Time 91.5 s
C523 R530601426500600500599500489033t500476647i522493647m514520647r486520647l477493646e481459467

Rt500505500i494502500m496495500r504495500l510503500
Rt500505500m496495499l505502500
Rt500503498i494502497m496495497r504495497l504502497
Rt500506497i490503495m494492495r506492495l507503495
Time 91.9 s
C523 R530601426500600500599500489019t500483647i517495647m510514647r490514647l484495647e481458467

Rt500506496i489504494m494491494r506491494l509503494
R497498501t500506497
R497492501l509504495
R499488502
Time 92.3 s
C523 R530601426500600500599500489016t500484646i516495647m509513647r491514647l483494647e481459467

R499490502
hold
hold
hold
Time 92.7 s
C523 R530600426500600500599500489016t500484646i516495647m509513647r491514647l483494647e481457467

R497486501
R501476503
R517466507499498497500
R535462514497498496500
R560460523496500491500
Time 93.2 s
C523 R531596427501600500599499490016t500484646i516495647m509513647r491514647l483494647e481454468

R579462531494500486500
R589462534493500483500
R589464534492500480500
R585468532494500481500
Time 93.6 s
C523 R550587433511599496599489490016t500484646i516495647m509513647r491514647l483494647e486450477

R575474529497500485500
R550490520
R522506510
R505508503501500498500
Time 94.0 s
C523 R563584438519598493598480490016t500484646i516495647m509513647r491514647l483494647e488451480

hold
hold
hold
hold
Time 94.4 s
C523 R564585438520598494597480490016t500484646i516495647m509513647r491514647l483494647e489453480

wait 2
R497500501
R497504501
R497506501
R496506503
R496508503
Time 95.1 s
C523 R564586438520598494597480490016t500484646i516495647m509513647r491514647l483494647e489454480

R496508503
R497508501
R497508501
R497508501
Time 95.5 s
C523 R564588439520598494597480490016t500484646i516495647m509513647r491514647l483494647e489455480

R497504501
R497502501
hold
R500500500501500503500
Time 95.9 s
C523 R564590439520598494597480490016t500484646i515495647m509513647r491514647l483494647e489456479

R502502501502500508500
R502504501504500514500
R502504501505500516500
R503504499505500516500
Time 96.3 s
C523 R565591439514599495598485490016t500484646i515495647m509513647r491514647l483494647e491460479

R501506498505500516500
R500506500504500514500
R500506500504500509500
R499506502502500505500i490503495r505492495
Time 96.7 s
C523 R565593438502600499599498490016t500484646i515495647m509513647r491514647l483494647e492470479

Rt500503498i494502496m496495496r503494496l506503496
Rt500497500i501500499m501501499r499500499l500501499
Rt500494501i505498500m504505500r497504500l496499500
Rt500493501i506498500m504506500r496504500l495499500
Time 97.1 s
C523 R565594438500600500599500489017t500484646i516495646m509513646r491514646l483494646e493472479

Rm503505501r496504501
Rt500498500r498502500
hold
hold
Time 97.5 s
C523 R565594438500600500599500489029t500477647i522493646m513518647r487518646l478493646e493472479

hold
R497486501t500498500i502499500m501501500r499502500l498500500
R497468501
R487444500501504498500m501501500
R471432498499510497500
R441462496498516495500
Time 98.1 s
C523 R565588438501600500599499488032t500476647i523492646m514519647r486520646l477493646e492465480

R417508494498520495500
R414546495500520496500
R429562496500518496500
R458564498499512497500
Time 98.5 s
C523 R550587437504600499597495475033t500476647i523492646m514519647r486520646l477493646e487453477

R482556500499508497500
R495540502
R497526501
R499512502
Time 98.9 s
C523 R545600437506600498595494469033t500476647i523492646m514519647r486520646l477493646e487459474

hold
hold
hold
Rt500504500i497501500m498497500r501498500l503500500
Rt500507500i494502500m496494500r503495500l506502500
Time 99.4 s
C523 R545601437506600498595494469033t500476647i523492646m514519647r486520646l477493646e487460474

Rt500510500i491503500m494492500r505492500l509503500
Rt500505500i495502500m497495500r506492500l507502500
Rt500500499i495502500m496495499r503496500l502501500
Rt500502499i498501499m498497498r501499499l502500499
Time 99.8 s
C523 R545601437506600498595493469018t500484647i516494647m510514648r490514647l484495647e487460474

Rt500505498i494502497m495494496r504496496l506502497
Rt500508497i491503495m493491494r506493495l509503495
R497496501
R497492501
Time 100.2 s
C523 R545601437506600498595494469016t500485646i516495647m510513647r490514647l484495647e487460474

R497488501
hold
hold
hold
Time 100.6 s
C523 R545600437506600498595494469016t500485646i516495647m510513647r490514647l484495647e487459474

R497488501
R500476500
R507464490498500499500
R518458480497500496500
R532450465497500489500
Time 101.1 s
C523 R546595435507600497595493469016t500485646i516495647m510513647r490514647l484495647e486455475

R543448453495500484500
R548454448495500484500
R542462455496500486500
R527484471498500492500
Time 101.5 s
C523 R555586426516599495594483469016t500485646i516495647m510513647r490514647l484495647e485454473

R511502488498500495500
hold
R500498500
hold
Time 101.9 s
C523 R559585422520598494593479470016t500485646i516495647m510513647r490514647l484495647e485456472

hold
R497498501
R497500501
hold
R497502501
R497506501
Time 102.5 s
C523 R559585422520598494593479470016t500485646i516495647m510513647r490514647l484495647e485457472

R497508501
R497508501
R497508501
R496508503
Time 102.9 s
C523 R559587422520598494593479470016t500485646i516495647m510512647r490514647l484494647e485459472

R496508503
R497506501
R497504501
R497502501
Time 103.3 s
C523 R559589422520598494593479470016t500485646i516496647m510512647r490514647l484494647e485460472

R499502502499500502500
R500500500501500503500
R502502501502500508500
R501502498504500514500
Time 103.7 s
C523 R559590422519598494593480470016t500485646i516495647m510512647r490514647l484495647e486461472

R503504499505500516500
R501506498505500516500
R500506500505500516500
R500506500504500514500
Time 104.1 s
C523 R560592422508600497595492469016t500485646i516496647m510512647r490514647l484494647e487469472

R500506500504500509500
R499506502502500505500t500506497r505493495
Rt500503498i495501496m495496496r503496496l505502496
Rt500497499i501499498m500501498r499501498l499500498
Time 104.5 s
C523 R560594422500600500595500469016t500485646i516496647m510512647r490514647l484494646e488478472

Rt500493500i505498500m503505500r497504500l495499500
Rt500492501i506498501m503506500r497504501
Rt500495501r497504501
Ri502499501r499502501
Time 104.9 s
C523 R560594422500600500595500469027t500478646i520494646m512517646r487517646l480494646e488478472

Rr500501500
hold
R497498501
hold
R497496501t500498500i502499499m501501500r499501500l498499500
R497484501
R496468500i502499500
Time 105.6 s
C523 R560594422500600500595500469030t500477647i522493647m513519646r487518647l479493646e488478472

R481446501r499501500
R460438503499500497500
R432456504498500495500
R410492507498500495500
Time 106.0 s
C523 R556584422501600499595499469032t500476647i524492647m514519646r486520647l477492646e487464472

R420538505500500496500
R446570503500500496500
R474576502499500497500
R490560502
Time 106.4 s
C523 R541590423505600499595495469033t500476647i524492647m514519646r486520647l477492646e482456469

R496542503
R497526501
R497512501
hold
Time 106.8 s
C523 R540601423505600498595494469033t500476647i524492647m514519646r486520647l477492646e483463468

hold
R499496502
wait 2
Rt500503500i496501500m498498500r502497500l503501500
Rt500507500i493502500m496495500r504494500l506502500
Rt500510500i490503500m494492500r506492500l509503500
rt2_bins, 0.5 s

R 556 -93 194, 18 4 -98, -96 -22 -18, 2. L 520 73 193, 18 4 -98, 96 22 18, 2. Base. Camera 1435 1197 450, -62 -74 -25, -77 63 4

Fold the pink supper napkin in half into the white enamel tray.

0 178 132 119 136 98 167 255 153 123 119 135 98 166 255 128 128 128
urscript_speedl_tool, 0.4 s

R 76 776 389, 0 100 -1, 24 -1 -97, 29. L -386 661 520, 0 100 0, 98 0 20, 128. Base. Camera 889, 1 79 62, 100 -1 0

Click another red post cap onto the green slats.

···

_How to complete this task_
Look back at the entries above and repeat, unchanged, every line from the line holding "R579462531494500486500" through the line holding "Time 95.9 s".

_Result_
R579462531494500486500
R589462534493500483500
R589464534492500480500
R585468532494500481500
Time 93.6 s
C523 R550587433511599496599489490016t500484646i516495647m509513647r491514647l483494647e486450477

R575474529497500485500
R550490520
R522506510
R505508503501500498500
Time 94.0 s
C523 R563584438519598493598480490016t500484646i516495647m509513647r491514647l483494647e488451480

hold
hold
hold
hold
Time 94.4 s
C523 R564585438520598494597480490016t500484646i516495647m509513647r491514647l483494647e489453480

wait 2
R497500501
R497504501
R497506501
R496506503
R496508503
Time 95.1 s
C523 R564586438520598494597480490016t500484646i516495647m509513647r491514647l483494647e489454480

R496508503
R497508501
R497508501
R497508501
Time 95.5 s
C523 R564588439520598494597480490016t500484646i516495647m509513647r491514647l483494647e489455480

R497504501
R497502501
hold
R500500500501500503500
Time 95.9 s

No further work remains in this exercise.